I've got corn on the cob here.
I'd like to try making cream corn. Would you mind sharing what your recipe, is?
Fresh corn, sharp knife, big pan and for a beginner, probably best outside.
To shuck corn, I use a cutting board or a plan ol’ board. I use a heavy knife. I feel the base of the corn to find the end of the cob, chop. Then I feel the tip of the corn to find where the kernels start, chop. Then I can grab silks and shucks and pull them down. Go around the cob, pulling off shucks and silks. Take corn in house and wash, try to get all the silks off that you can.
Edited to add, if just doing a few ears for immediate consumption, you don’t have to blanch it.
Take corn back outside. I use a graniteware roasting pan. Stand cob up and with sharp paring knife, cut tops off kernels all the way down. Make cut again in the same place. Do it again. Turn cob ad repeat, until you have gone all the way around the cob. Since cuts are square and cob is round, there will be some semi-cut ridges, cut them too. To get the “milk” off the cob, scrape it with the knife. The milk will splatter, that’s why to do it outside. Dried corn splatters are difficult to clean up!
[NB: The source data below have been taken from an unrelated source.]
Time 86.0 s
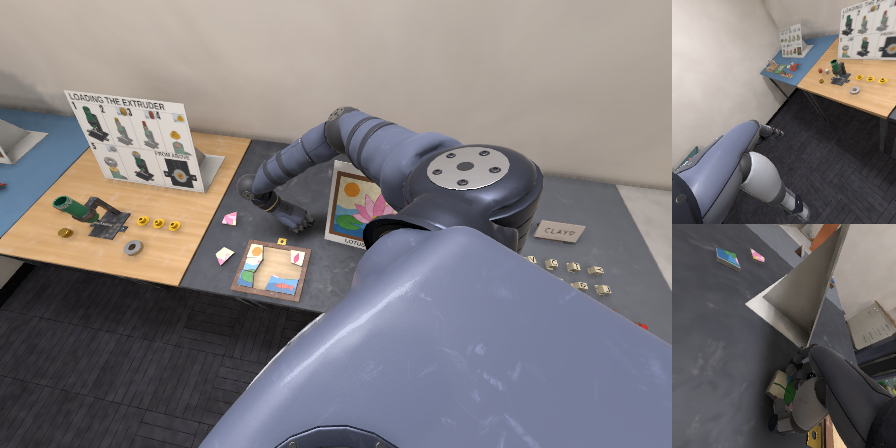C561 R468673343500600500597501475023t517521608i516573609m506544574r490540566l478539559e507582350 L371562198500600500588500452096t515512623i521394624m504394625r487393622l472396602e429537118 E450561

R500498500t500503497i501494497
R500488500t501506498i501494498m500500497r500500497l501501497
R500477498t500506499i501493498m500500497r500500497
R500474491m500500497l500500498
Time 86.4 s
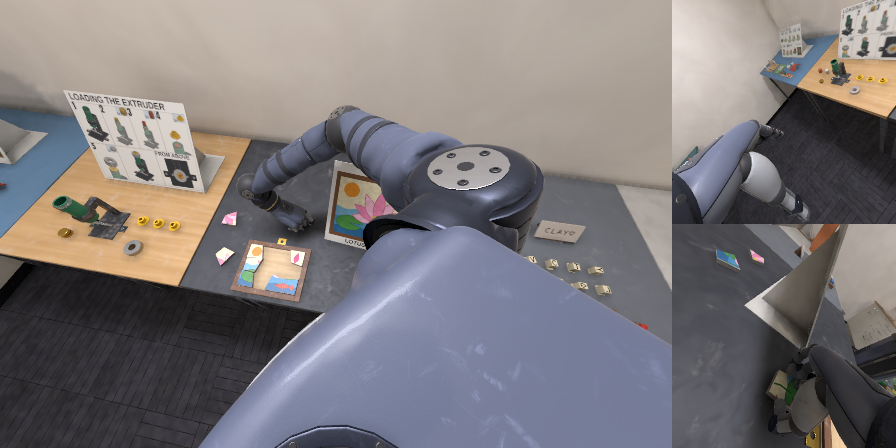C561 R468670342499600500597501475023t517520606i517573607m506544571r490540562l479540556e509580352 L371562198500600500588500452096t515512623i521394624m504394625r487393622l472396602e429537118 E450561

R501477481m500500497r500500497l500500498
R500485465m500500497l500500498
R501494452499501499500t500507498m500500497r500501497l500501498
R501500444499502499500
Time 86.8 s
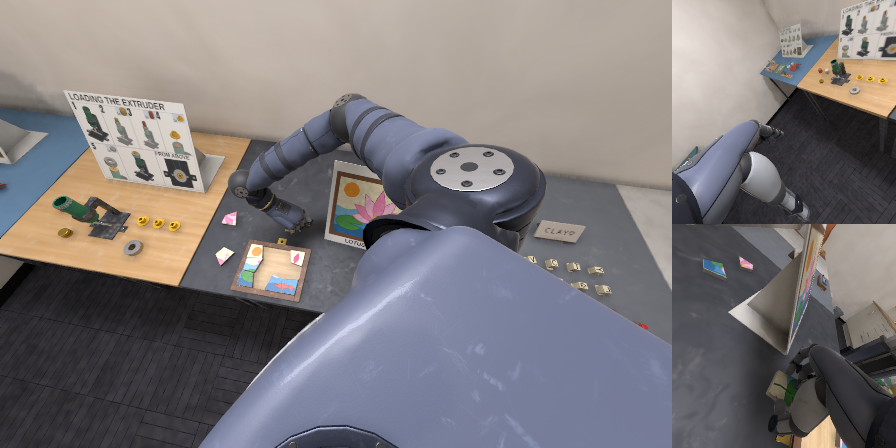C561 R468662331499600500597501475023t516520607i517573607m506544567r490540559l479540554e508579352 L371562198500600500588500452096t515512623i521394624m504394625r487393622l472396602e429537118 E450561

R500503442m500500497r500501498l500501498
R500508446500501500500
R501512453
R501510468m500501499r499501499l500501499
If putting up corn for the freezer, put 4 cups of creamed corn in Pyrex baking dish and put in preheated oven at 350F for 5 minutes. Take out, stir and put back in the oven for another 5 minutes. If less corn, then use less time, cut it down to 8 or even 6 minutes. Basically you want it to be steamy when you take the corn out of the oven. That blanches the corn and stops the enzyme action.
Let cool. For just me, I put 1 cup of corn in a zip lock baggie and roll it up, forcing the air out and seal it. 1 cup gives me 2 meals.
I just took a picture of the corn I put up in May. My son and I were traveling back roads on our way home from Corpus Christi. There was a farm stand next to the family’s corn field and I bought 4 dozen ears of sweet corn.